Scientists have been working toward safer nuclear plant designs for decades because of the seeming inevitability of risks like this. Many people can easily name Chernobyl, Fukushima, and Three Mile Island off the top of their heads. These disasters have cost hundreds of thousands of human lives over decades—from the emergencies themselves to the long tail of cancer and other illness. And cynically, they’ve set nuclear power back in the public eye. As more people in the energy industry turn to nuclear as a less environmentally impactful stopgap during the green transition, they also know that nuclear needs a safety and image upgrade.

This is where pebble bed plants, and the special fuel they use, enter the picture. The Chinese research team uses TRISO fuel (short for tristructural isotrope), which comes in a form similar to a layered jawbreaker or malt ball. Coated kernels of uranium fuel sit at the center of these pebbles of fuel, and outsides are coated and recoated with ceramic. While the fuel design is relatively new in the commercial and public sphere, it actually dates back decades to a time when nuclear researchers were trying a dozen or more very experimental designs to find the best way forward.

“The TRISO particles are able to prevent fission product release from fuel elements under a maximum temperature of 1620C, thereby determining the mean power density to be about […] 1/30 of that of a commercial pressurized water reactor,” the researchers wrote. And the heat generated by this lower density fuel “can be dissipated to the environment naturally,” they explain, “by heat conduction, radiation, and natural convection.”

China’s working pebble bed reactor is called HTR-PM, and is located at Shidao Bay Nuclear Plant near the eastern tip of Shandong Province—the peninsula where a Chinese dissident was able to launch his 186-mile jet ski escape to South Korea last year. The reactor has been in service since 2022, and underwent two full tests of its ability to recover from total power loss—one in August of 2023 and one in September of 2023.

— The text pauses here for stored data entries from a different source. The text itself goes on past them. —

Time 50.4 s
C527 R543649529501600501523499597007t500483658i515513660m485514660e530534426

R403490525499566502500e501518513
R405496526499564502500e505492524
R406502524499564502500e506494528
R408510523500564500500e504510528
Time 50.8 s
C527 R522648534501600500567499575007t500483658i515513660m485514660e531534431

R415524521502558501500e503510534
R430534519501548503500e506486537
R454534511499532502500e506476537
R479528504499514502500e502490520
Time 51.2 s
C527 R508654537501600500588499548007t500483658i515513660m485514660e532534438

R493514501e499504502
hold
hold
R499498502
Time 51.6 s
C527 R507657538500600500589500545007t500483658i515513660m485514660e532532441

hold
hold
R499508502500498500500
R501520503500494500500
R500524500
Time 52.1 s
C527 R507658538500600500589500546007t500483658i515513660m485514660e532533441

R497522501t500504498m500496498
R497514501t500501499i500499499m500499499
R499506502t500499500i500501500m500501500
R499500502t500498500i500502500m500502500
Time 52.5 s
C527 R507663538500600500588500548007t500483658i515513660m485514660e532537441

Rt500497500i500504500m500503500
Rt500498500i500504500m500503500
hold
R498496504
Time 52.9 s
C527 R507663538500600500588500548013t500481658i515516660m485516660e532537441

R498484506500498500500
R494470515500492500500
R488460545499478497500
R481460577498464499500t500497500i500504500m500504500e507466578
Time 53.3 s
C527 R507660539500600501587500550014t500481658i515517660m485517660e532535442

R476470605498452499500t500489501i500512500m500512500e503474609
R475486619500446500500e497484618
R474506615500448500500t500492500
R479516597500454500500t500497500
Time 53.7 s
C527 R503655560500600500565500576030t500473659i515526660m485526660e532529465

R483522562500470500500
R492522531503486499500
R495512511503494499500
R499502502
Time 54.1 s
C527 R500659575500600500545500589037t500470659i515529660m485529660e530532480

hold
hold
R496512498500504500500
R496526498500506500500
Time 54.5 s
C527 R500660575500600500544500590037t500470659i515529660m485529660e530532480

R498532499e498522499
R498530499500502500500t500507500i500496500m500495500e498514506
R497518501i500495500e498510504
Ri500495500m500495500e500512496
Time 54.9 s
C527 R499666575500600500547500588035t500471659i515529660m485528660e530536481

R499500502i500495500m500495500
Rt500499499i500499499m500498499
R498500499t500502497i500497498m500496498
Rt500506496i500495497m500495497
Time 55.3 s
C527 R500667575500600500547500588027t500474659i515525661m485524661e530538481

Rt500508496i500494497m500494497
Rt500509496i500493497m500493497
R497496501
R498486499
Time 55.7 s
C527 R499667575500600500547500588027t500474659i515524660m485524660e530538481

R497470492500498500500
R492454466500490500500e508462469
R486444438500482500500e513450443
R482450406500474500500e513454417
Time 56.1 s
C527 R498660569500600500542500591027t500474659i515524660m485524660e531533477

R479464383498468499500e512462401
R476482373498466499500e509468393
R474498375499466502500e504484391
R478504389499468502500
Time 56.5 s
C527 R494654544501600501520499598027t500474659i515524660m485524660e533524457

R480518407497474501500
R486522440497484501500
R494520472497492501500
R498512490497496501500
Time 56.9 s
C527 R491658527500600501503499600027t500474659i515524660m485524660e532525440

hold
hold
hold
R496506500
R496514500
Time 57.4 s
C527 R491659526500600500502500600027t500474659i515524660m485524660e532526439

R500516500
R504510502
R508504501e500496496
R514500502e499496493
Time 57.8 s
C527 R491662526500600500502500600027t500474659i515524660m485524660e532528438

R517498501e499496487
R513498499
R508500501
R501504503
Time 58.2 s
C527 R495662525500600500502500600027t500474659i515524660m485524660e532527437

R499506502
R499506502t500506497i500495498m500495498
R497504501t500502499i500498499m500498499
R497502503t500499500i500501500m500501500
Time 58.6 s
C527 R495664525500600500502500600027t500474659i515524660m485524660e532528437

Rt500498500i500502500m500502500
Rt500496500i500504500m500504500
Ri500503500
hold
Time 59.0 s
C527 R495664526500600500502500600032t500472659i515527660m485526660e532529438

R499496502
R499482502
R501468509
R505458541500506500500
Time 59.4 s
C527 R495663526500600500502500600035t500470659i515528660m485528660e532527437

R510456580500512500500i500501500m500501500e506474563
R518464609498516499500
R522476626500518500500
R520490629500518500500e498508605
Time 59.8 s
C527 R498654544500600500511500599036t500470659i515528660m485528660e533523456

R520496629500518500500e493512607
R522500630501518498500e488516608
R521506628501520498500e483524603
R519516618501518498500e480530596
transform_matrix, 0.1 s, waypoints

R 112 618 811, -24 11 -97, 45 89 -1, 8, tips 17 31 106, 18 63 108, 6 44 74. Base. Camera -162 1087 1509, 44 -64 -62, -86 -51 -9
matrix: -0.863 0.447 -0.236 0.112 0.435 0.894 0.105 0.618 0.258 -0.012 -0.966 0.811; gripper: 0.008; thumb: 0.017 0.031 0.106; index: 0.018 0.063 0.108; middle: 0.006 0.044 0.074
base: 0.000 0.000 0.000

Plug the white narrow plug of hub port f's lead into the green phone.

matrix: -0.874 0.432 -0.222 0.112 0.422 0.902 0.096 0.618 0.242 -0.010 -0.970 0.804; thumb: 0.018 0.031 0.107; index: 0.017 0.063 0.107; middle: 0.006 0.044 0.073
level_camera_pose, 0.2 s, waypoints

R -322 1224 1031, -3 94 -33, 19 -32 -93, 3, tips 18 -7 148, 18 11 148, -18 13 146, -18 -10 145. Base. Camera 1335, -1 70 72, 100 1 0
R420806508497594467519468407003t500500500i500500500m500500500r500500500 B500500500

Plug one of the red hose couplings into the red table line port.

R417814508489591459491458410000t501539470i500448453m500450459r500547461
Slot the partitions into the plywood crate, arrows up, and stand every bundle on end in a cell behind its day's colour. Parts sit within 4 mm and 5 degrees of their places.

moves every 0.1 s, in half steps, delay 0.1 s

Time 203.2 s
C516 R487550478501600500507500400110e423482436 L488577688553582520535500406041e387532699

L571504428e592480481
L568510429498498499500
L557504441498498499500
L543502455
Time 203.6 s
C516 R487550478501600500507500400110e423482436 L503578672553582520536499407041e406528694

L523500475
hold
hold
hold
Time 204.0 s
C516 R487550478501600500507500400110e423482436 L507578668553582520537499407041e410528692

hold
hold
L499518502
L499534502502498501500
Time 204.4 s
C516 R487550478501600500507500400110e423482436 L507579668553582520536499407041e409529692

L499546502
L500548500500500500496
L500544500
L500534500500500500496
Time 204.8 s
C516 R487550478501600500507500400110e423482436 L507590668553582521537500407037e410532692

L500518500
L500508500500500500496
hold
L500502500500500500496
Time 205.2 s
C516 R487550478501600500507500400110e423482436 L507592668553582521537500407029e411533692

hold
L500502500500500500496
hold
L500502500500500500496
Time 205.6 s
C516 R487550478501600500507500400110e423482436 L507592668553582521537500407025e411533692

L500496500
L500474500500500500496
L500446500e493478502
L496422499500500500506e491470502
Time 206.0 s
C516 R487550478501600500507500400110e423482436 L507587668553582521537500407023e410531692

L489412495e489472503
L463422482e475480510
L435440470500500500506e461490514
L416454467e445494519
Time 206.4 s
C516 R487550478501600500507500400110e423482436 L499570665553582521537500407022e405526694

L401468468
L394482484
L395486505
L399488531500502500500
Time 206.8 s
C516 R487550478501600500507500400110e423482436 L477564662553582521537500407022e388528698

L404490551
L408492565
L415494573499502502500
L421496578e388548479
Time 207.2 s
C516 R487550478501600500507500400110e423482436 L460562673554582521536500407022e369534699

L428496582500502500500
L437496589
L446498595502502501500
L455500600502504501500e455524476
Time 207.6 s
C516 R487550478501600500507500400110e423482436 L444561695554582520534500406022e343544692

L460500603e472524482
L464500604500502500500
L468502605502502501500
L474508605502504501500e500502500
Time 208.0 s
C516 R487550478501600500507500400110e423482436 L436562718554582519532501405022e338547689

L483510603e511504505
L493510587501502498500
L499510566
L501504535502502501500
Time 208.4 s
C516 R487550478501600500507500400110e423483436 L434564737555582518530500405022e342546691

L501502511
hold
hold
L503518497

During the tests, the reactor worked as designed—transferring the excess heat to the surrounding structure that was specially designed to support it without power. Instead of overheating and melting through, the fuel reached a much lower maximum temperature dictated by its layered and insulated design. Inside the reactor space, helium gas circulated naturally as it was heated from below and cooled above. The reactor reached a maximum temperature of just 870°C after 3.5 hours without power. For context, the 2011 Fukushima meltdown reached 2800°C. 870°C, while incredibly hot, isn’t enough to melt stainless steel (of any grade), cast iron, or even brass.

This reactor is not the only TRISO game in town. Nuclear engineering powerhouse (pun intended) University of Illinois at Urbana Champaign and the Italy-based Ultra Safe Nuclear Corporation are also in the mix, collaborating on a TRISO-powered microreactor on the UIUC campus. But the project in China produces 200 MW of power, making it a small reactor instead of a microreactor (which only makes up to about 20 MW of power). Ultra Safe calls their design a “battery” because of its full, locked enclosure.

In 2021, Ultra Safe engineer and founder Francesco Venneri told Popular Mechanics that the ancestry of TRISO reactors like his isn’t on land at all—it’s in nuclear submarines. “A submarine,” he said, “is like a high-velocity sports car: It needs to go up and down in power very quickly.”

Indeed, careful and rigorous design can turn a brittle, meltdown-vulnerable traditional fission reactor into something more flexible and safe. And all it takes is a step down in power density and a smarter approach to materials. These scientists believe our future is worth the tradeoff.